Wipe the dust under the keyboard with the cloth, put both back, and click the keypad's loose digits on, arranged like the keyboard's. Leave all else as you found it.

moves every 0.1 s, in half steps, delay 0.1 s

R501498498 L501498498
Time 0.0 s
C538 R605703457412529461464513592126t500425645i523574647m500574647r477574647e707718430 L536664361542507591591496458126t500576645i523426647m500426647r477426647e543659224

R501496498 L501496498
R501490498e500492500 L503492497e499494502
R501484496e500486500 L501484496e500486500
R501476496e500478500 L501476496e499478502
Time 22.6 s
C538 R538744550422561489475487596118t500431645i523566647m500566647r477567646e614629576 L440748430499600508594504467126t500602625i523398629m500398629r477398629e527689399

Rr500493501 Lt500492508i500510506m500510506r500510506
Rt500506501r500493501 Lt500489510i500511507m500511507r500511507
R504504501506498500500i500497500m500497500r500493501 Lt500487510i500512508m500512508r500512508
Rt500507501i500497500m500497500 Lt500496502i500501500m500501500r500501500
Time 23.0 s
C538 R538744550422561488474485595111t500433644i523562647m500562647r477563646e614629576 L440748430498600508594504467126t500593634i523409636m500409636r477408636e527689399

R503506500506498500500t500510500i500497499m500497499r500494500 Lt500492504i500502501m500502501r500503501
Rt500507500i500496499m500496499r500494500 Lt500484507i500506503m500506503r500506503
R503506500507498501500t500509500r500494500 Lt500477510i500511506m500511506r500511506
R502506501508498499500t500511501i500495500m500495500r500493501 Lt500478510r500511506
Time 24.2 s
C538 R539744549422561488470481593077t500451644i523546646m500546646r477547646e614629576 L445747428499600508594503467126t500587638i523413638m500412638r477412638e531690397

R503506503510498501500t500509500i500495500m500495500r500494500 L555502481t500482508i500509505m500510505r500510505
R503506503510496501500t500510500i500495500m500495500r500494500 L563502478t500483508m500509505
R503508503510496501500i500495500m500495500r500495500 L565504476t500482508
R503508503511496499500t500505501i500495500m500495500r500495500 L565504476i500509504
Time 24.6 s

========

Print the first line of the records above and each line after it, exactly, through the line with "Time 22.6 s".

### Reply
Wipe the dust under the keyboard with the cloth, put both back, and click the keypad's loose digits on, arranged like the keyboard's. Leave all else as you found it.

moves every 0.1 s, in half steps, delay 0.1 s

R501498498 L501498498
Time 0.0 s
C538 R605703457412529461464513592126t500425645i523574647m500574647r477574647e707718430 L536664361542507591591496458126t500576645i523426647m500426647r477426647e543659224

R501496498 L501496498
R501490498e500492500 L503492497e499494502
R501484496e500486500 L501484496e500486500
R501476496e500478500 L501476496e499478502
Time 22.6 s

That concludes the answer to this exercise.